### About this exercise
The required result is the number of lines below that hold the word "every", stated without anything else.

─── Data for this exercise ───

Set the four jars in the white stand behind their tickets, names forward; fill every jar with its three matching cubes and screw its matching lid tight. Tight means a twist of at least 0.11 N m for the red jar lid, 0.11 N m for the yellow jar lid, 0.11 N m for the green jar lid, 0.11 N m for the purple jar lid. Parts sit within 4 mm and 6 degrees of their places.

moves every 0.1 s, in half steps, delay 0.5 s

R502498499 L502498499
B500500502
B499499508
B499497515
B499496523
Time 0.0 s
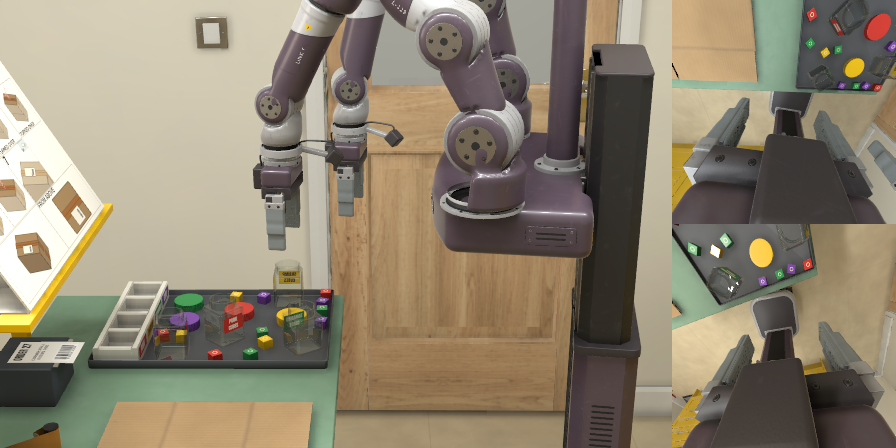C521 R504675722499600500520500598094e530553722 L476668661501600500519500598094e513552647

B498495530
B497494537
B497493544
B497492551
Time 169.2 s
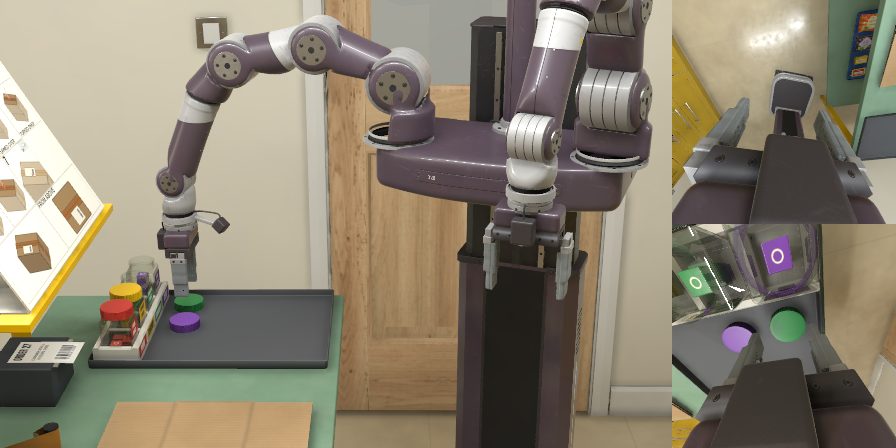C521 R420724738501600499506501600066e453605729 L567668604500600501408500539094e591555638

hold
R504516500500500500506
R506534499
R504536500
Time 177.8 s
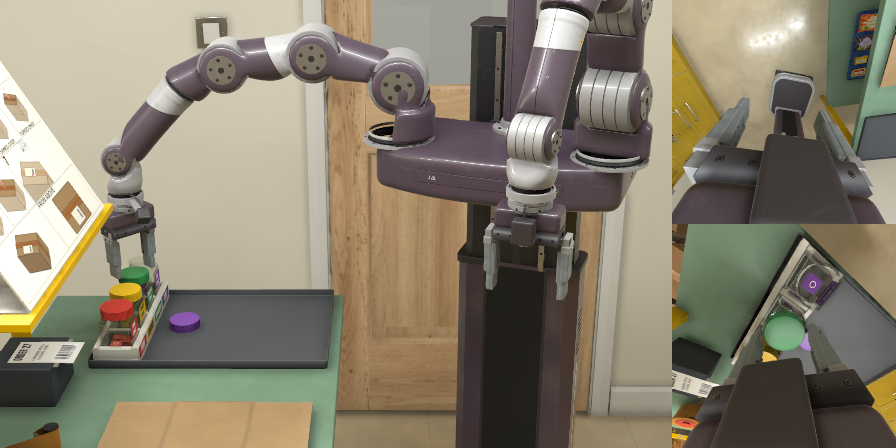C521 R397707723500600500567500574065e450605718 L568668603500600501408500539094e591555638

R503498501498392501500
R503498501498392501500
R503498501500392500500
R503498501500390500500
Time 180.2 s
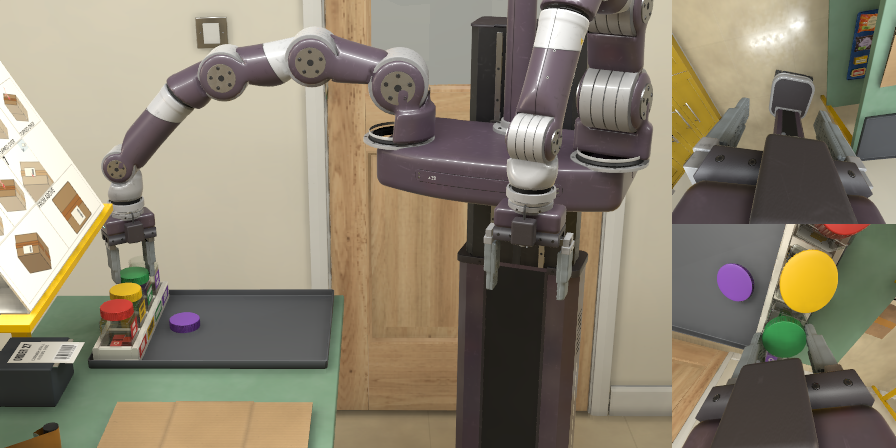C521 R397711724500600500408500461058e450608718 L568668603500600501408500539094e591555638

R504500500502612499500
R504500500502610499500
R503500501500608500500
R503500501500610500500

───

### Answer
2